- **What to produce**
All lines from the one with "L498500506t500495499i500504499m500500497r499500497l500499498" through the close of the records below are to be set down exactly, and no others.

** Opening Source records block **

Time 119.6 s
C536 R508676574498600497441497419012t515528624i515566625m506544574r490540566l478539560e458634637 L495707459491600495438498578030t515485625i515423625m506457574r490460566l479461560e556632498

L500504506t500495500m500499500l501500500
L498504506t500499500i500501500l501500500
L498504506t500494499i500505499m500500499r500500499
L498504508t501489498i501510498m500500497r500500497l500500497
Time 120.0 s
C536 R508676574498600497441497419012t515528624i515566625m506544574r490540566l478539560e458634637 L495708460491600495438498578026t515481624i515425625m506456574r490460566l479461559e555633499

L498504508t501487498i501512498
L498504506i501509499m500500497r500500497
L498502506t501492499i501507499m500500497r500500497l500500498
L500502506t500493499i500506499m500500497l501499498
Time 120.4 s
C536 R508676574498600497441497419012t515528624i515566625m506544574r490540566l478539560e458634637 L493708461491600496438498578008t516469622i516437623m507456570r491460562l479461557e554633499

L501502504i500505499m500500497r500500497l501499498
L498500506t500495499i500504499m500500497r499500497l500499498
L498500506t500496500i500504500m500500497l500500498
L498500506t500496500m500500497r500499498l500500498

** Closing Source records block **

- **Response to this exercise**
L498500506t500495499i500504499m500500497r499500497l500499498
L498500506t500496500i500504500m500500497l500500498
L498500506t500496500m500500497r500499498l500500498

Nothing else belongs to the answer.